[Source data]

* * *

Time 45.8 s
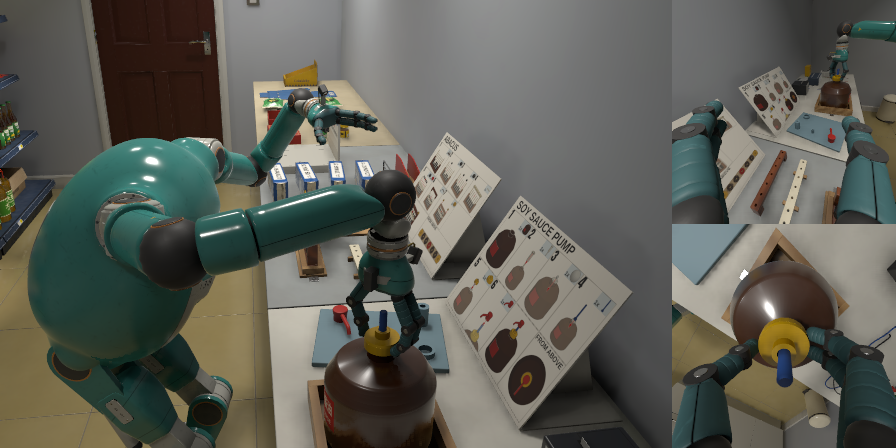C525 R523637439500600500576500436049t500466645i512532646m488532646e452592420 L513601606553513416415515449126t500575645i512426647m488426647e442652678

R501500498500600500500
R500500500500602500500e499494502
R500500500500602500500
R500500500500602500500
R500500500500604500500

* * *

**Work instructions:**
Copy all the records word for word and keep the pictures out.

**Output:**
Time 45.8 s
C525 R523637439500600500576500436049t500466645i512532646m488532646e452592420 L513601606553513416415515449126t500575645i512426647m488426647e442652678

R501500498500600500500
R500500500500602500500e499494502
R500500500500602500500
R500500500500602500500
R500500500500604500500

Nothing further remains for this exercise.